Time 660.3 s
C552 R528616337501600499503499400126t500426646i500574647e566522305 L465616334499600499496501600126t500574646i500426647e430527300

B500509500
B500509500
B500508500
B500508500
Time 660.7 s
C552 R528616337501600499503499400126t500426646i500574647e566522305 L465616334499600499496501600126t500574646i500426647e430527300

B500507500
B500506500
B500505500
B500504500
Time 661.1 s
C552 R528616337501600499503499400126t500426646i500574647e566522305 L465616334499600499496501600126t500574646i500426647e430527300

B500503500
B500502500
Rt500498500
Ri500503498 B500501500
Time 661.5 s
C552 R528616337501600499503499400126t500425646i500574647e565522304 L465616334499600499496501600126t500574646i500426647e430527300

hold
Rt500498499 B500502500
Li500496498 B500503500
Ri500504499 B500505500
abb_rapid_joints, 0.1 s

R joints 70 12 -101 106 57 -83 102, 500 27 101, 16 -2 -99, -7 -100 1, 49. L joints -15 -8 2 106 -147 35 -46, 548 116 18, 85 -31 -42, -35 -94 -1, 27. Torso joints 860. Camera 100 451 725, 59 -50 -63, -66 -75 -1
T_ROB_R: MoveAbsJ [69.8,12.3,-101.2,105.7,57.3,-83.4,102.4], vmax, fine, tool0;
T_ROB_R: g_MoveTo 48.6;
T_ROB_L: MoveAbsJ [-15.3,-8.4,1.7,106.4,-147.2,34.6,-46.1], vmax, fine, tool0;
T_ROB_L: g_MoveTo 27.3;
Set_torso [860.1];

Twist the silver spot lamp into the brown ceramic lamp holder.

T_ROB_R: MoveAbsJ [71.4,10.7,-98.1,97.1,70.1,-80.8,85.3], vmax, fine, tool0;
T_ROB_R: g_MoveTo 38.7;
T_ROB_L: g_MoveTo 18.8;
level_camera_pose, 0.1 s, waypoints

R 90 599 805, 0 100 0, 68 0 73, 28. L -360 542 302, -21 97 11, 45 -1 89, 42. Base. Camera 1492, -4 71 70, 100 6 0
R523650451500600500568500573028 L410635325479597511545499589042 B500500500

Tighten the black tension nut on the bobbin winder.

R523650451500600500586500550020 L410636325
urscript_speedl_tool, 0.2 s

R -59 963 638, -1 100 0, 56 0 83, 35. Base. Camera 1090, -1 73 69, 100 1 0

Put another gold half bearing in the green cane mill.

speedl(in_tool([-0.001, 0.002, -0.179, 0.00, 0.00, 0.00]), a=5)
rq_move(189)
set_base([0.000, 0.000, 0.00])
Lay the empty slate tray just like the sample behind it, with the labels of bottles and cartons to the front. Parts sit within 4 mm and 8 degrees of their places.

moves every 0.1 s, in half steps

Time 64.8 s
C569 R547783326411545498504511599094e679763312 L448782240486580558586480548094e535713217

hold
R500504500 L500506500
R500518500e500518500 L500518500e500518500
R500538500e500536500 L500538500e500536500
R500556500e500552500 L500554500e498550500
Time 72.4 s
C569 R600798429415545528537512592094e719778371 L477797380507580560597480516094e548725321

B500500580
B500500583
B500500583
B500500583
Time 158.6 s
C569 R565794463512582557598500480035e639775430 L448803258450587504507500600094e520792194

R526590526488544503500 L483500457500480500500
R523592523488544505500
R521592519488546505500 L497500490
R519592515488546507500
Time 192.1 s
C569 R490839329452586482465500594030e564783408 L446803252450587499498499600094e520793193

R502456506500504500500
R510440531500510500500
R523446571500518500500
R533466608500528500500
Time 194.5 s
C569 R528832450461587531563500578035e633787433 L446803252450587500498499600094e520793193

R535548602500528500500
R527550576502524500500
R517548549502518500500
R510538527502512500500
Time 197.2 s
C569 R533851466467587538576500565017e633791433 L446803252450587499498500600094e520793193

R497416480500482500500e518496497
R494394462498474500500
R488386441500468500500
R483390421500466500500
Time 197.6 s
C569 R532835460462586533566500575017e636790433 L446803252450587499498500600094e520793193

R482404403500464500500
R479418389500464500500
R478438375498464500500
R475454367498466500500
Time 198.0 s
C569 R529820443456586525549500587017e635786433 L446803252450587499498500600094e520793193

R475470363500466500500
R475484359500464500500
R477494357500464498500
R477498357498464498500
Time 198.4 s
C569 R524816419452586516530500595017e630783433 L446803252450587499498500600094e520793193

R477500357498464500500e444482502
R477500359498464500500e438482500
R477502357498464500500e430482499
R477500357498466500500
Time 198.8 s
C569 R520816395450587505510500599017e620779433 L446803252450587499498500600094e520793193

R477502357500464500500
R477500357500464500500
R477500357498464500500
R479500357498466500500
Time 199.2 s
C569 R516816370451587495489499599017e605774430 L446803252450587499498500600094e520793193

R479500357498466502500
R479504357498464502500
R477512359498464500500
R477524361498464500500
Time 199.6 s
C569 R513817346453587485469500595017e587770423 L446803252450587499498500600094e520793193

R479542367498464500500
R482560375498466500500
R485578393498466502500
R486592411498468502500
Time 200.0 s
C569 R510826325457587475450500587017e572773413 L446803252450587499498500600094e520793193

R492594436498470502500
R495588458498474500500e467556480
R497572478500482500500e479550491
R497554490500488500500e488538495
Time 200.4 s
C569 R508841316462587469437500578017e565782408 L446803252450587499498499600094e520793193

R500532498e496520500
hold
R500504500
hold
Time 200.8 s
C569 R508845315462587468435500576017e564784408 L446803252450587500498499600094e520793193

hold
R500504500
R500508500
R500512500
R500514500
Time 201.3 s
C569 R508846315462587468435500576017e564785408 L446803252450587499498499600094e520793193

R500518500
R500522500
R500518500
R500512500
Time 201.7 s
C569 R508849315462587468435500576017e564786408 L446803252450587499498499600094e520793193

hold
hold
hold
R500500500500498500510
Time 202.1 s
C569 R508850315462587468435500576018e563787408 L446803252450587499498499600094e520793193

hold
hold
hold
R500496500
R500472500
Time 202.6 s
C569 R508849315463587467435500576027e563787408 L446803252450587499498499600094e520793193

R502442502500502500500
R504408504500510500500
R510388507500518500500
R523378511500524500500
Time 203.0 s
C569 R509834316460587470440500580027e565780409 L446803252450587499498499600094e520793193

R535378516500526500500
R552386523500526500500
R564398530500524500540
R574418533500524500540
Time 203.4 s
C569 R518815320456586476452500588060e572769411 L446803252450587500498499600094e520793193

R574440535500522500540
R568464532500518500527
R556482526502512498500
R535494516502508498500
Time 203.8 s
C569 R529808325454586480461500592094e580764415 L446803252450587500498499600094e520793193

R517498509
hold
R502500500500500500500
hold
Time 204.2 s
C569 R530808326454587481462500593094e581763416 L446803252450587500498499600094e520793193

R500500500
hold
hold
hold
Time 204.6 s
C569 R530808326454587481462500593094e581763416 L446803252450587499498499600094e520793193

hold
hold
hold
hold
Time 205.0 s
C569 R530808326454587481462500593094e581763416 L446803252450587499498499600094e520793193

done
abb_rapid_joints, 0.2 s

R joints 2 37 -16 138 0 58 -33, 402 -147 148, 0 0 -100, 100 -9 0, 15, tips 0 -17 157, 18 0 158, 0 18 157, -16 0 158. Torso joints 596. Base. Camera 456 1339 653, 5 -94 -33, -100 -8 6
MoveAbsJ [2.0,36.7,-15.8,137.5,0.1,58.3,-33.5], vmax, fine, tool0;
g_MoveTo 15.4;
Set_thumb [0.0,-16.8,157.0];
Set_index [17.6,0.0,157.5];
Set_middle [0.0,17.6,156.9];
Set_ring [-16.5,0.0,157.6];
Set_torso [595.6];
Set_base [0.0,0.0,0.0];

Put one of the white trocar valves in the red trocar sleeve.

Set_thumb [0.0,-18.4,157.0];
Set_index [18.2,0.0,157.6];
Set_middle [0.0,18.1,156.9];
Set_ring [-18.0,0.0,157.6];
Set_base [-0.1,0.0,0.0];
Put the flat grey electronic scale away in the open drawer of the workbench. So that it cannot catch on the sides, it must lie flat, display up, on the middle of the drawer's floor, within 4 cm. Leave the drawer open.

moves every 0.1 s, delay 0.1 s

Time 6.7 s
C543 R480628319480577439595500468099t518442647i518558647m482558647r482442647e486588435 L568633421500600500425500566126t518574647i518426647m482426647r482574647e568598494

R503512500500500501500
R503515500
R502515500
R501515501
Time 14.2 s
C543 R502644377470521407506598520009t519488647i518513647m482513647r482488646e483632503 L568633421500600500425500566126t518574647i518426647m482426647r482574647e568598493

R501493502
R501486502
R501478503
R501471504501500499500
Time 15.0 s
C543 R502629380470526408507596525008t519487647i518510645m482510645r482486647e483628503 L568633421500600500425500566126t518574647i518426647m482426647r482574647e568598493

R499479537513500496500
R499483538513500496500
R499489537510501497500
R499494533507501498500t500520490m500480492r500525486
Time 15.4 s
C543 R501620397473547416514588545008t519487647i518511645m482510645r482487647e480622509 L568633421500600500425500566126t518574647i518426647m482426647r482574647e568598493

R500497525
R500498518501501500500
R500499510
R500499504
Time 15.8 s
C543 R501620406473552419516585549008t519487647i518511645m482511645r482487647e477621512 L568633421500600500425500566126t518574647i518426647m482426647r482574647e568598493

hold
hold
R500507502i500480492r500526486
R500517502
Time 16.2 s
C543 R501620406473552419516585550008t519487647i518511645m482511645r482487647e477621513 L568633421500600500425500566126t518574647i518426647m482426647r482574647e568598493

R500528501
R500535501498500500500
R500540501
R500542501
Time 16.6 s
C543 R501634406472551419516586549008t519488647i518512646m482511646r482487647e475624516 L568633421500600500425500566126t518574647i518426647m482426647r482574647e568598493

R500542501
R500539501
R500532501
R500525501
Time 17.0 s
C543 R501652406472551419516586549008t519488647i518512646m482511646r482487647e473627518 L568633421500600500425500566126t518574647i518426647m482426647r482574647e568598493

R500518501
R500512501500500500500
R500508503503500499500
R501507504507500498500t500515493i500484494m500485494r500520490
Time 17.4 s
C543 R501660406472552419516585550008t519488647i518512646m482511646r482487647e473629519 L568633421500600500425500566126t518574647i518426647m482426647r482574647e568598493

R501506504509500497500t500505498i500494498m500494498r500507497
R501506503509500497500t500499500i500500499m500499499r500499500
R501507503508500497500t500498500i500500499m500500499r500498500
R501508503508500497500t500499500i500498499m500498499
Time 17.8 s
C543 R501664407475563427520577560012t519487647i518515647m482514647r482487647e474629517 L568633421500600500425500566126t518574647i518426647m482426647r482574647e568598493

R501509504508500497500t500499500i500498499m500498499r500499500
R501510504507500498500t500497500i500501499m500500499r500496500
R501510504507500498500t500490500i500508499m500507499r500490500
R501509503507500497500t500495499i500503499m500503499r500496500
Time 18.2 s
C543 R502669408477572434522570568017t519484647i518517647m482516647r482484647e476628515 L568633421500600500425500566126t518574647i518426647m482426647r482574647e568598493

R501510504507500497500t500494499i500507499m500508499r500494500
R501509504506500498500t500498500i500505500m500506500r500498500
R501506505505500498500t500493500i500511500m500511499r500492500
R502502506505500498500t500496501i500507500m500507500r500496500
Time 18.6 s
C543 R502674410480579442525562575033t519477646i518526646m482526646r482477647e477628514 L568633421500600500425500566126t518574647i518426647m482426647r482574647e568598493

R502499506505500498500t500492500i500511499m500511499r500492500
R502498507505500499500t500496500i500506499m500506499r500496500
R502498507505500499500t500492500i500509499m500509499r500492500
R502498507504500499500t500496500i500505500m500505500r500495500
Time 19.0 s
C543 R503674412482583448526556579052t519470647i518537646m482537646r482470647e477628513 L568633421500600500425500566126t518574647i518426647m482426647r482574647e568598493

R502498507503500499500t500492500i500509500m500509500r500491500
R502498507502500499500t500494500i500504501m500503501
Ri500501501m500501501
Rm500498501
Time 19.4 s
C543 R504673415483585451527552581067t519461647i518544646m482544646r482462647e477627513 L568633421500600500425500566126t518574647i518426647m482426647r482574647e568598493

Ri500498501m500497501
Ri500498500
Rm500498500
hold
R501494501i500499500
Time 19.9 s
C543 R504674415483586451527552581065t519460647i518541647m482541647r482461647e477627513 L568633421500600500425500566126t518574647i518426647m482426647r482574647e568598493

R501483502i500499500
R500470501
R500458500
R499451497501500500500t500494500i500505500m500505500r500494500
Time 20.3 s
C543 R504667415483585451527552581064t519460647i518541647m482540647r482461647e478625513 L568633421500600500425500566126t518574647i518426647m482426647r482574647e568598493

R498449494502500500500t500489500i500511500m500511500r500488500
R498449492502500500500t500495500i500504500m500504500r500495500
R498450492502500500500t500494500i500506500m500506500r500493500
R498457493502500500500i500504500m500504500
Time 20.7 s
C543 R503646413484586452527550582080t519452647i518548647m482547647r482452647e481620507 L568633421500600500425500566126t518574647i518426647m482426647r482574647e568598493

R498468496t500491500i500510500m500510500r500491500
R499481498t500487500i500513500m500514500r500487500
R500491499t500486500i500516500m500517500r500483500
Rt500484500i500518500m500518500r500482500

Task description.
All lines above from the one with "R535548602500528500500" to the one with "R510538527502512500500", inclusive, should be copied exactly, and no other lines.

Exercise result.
R535548602500528500500
R527550576502524500500
R517548549502518500500
R510538527502512500500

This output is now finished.